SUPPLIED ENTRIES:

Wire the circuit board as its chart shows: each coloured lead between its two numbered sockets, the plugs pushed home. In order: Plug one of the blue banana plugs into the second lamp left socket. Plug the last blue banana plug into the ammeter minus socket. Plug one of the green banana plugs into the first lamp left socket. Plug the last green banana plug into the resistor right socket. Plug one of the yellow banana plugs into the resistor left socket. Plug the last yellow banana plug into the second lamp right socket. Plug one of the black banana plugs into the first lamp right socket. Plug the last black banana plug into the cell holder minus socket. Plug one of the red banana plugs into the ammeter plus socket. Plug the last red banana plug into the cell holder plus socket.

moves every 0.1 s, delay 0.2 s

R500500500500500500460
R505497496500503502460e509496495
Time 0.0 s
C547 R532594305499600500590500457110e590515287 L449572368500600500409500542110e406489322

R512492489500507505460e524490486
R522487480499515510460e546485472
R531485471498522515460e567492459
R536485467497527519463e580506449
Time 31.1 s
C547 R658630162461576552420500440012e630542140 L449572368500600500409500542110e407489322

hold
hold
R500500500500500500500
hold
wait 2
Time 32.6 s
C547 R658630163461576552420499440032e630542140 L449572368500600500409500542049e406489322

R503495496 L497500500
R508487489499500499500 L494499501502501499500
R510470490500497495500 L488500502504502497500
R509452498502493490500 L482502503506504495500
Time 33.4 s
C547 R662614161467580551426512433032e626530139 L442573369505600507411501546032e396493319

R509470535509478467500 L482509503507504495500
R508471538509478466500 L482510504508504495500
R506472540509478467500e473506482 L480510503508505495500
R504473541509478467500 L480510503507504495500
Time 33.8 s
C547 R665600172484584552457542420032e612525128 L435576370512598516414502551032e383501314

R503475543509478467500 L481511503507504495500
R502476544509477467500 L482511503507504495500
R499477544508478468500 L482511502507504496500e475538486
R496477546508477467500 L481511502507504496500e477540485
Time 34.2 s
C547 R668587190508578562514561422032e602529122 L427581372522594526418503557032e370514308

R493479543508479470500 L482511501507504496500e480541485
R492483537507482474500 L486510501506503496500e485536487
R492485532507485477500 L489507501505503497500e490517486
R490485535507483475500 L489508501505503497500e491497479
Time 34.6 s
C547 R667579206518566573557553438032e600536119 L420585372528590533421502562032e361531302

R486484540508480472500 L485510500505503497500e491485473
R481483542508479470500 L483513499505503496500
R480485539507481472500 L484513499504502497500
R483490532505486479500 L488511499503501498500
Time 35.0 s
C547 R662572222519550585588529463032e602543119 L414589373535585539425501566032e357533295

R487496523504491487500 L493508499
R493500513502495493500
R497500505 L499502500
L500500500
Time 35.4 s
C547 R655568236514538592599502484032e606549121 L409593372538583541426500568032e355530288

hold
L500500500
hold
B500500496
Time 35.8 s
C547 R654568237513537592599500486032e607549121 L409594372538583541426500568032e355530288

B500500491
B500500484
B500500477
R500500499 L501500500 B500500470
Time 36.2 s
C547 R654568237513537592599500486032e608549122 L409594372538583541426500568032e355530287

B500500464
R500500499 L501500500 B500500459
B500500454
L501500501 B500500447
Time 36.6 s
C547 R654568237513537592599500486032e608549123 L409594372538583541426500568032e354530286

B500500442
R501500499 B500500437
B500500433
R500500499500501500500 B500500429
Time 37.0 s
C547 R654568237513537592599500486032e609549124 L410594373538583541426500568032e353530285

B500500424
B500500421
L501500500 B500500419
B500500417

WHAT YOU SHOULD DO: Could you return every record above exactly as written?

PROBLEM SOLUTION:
Wire the circuit board as its chart shows: each coloured lead between its two numbered sockets, the plugs pushed home. In order: Plug one of the blue banana plugs into the second lamp left socket. Plug the last blue banana plug into the ammeter minus socket. Plug one of the green banana plugs into the first lamp left socket. Plug the last green banana plug into the resistor right socket. Plug one of the yellow banana plugs into the resistor left socket. Plug the last yellow banana plug into the second lamp right socket. Plug one of the black banana plugs into the first lamp right socket. Plug the last black banana plug into the cell holder minus socket. Plug one of the red banana plugs into the ammeter plus socket. Plug the last red banana plug into the cell holder plus socket.

moves every 0.1 s, delay 0.2 s

R500500500500500500460
R505497496500503502460e509496495
Time 0.0 s
C547 R532594305499600500590500457110e590515287 L449572368500600500409500542110e406489322

R512492489500507505460e524490486
R522487480499515510460e546485472
R531485471498522515460e567492459
R536485467497527519463e580506449
Time 31.1 s
C547 R658630162461576552420500440012e630542140 L449572368500600500409500542110e407489322

hold
hold
R500500500500500500500
hold
wait 2
Time 32.6 s
C547 R658630163461576552420499440032e630542140 L449572368500600500409500542049e406489322

R503495496 L497500500
R508487489499500499500 L494499501502501499500
R510470490500497495500 L488500502504502497500
R509452498502493490500 L482502503506504495500
Time 33.4 s
C547 R662614161467580551426512433032e626530139 L442573369505600507411501546032e396493319

R509470535509478467500 L482509503507504495500
R508471538509478466500 L482510504508504495500
R506472540509478467500e473506482 L480510503508505495500
R504473541509478467500 L480510503507504495500
Time 33.8 s
C547 R665600172484584552457542420032e612525128 L435576370512598516414502551032e383501314

R503475543509478467500 L481511503507504495500
R502476544509477467500 L482511503507504495500
R499477544508478468500 L482511502507504496500e475538486
R496477546508477467500 L481511502507504496500e477540485
Time 34.2 s
C547 R668587190508578562514561422032e602529122 L427581372522594526418503557032e370514308

R493479543508479470500 L482511501507504496500e480541485
R492483537507482474500 L486510501506503496500e485536487
R492485532507485477500 L489507501505503497500e490517486
R490485535507483475500 L489508501505503497500e491497479
Time 34.6 s
C547 R667579206518566573557553438032e600536119 L420585372528590533421502562032e361531302

R486484540508480472500 L485510500505503497500e491485473
R481483542508479470500 L483513499505503496500
R480485539507481472500 L484513499504502497500
R483490532505486479500 L488511499503501498500
Time 35.0 s
C547 R662572222519550585588529463032e602543119 L414589373535585539425501566032e357533295

R487496523504491487500 L493508499
R493500513502495493500
R497500505 L499502500
L500500500
Time 35.4 s
C547 R655568236514538592599502484032e606549121 L409593372538583541426500568032e355530288

hold
L500500500
hold
B500500496
Time 35.8 s
C547 R654568237513537592599500486032e607549121 L409594372538583541426500568032e355530288

B500500491
B500500484
B500500477
R500500499 L501500500 B500500470
Time 36.2 s
C547 R654568237513537592599500486032e608549122 L409594372538583541426500568032e355530287

B500500464
R500500499 L501500500 B500500459
B500500454
L501500501 B500500447
Time 36.6 s
C547 R654568237513537592599500486032e608549123 L409594372538583541426500568032e354530286

B500500442
R501500499 B500500437
B500500433
R500500499500501500500 B500500429
Time 37.0 s
C547 R654568237513537592599500486032e609549124 L410594373538583541426500568032e353530285

B500500424
B500500421
L501500500 B500500419
B500500417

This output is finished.